Executive shareholding guidelines have been introduced whereby Executive Directors will be required to build up their personal holdings of Electrocomponents shares, to a value of 200% of salary for the Chief Executive and 100% of salary for the Finance Director.

1988 Executive Share Option Scheme ('ESOS')

Mr Butler, Mr Lawson and Mr Mason previously held options under the ESOS. The last ESOS award was made to the Executive Directors and Chairman in 1995. These options were not subject to performance conditions, in keeping with market practice at the time the scheme was established, but were subject to minimum holding periods of three, five or seven years before they could be exercised. However, all such options lapsed in July 2005 with no vesting in the year. No further awards will be granted under this scheme.

Savings Related Share Option Scheme

Executive Directors can participate in the Savings Related Share Option Scheme which is open to all UK employees or, if appropriate, the International Savings Related Share Option Scheme. Performance conditions have not been imposed as they are not permissible under UK HM Revenue & Customs rules for this type of scheme.

Electrocomponents Group Pension Scheme ('the Scheme')

Executive Directors participate in the Scheme, which provides defined benefits on retirement. Pensionable salary is limited to basic salary, excluding all bonuses and other benefits. The pension accrual rate for Executive Directors is one-thirtieth for each year of service, subject to HM Revenue & Customs restrictions.

Normal retirement age for Executive Directors is 60. The Scheme is a funded pension arrangement providing a pension on retirement of up to two-thirds of pensionable earnings, or the 'earnings cap' if lower.

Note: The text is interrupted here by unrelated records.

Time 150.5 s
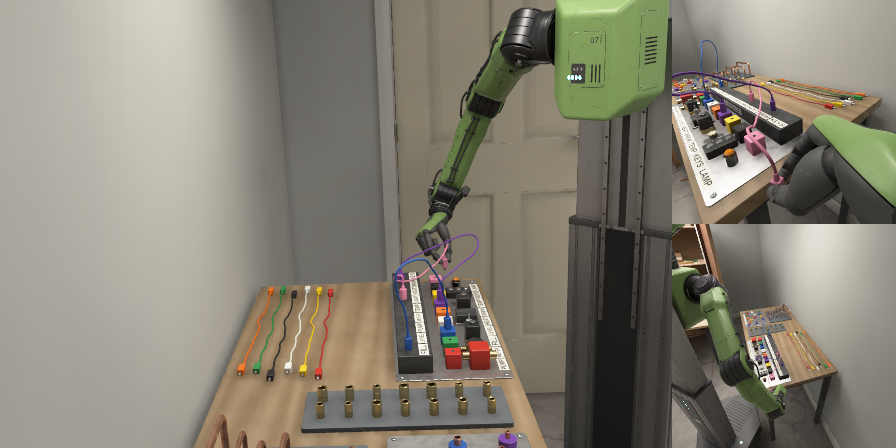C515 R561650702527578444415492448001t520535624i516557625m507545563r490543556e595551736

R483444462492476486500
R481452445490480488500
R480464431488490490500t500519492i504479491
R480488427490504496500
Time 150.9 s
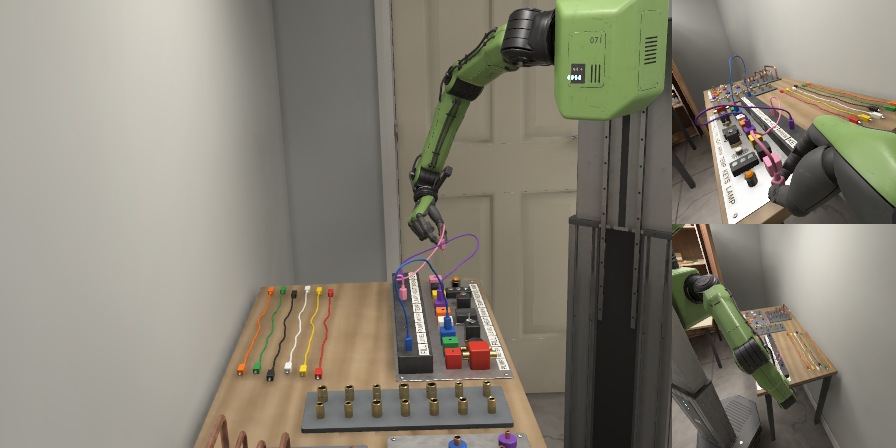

No actuarial reduction will be applied to pension benefits accrued prior to 1 April 2003 if retirement is from age 55 or later. In the event of death before retirement, a capital sum equal to four times basic salary is payable together with a spouse's pension of two-thirds of the member's prospective pension at age 60 and children's pensions if appropriate. In the event of death in retirement, a spouse's pension of two-thirds of the member's pre-commutation pension is payable. Pensions in payment or in deferment are guaranteed to increase annually in February by the lesser of 5% or the increase in the RPI. Additional increases are payable at the discretion of the Company and the trustee of the Scheme.

Mr Lawson is a deferred member of the Scheme and continues to receive life insurance cover. The premium for life insurance benefit for Mr Lawson is included in the amount shown below.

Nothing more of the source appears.